Toda vez que uma emissora consegue emplacar um programa de sucesso, começa a circular a teoria de que o país estaria vivendo a aurora de uma nova fase televisiva, na qual se assistiria ao fim do império da Globo, capaz de se banquetear com as fatias mais gordas da audiência e deixando apenas migalhas para seus concorrentes. Seria a famosa pluralização da TV no Brasil. Que a perspectiva real é que um dia a Globo não terá mais uma audiência massacrantemente majoritária é um fato admitido com tranqüilidade pela própria família Marinho. Há cinco anos os diretores da rede fizeram uma bateria de reuniões para debater o assunto e concluíram que o conforto no Ibope não era eterno. Elaborou-se ali mesmo uma estratégia para enfrentar a nova situação, optando-se pela diversificação dos negócios do grupo. Também se decidiu que a Globo não iria acomodar-se à ascensão de concorrentes, mas mobilizaria os imensos recursos de que dispõe para conservar a faixa de campeã de audiência onde fosse possível. O azar dos concorrentes da Globo é que essa situação não chegou, ainda que se tenham dado passos nesse sentido.

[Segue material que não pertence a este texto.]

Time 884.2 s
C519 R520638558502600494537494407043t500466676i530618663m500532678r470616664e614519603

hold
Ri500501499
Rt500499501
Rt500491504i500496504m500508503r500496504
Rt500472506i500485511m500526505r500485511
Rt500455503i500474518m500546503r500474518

DECLÍNIO HISTÓRICO - A Globo já teve novelas com audiência média na faixa de 70% nos anos 70, de 60% na década de 80, entrou em 1991 com os 50% de Meu Bem, Meu Mal e agora convive com os 41% de O Dono do Mundo. O Jornal Nacional, por sua vez, chegou a manter uma média espetacular de 70% em 1983 caiu - 64% no ano seguinte e agora foi surpreendido pelos meninos de Carrossel na casa dos 40%. Outra novidade é que, se no passado sempre apareciam concorrentes capazes de consumar um sucesso espasmódico, esses espasmos vêm se tomando mais freqüentes. Houve Pantanal em 1990, há Carrossel em 1991. Existe um declínio histórico na audiência da Globo, e pode-se mesmo apostar que essa tendência irá se acentuar com a instalação de novas tecnologias, como os canais por assinatura, em UHF ou a cabo, que no mundo inteiro tiveram o efeito de pulverizar as platéias.

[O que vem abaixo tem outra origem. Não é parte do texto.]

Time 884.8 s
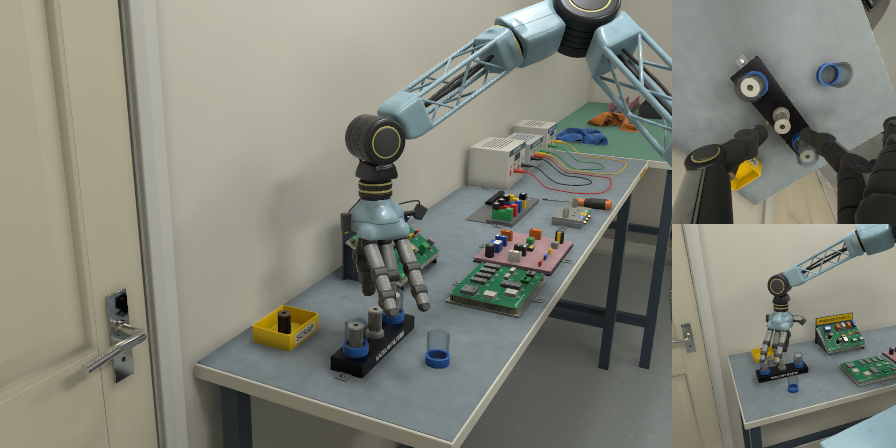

A Globo é uma máquina cara, que investe muito mais que seus rivais, e necessita de um retorno bem maior. Cada capítulo de O Dono do Mundo, por exemplo, custa 30 000 dólares em média, ou três vezes mais que os de Carrossel. Mesmo as grandes emissoras dos países desenvolvidos preferem funcionar como uma espécie de supermercados de atrações, que adquirem seriados, filmes e novelas de produtoras independentes, pagando suas contas com a publicidade. A Globo só não produz os filmes que exibe - e mais de 80% de sua programação sai de seus estúdios, um caso raríssimo no mundo. Para tranqüilidade da Globo, a mesma recessão que está lhe dando prejuízos neste ano pegou suas concorrentes numa situação muito pior. Sem recursos financeiros de porte, não há como Manchete, Bandeirantes e SBT montarem uma programação inteira capaz de enfrentar seriamente a Globo. Elas podem acertar com Pantanal ou Carrossel, mas fazer programas de sucesso da manhã até a madrugada, todos os dias, requer dinheiro, talento e experiência. Requer tudo aquilo que a Globo tem.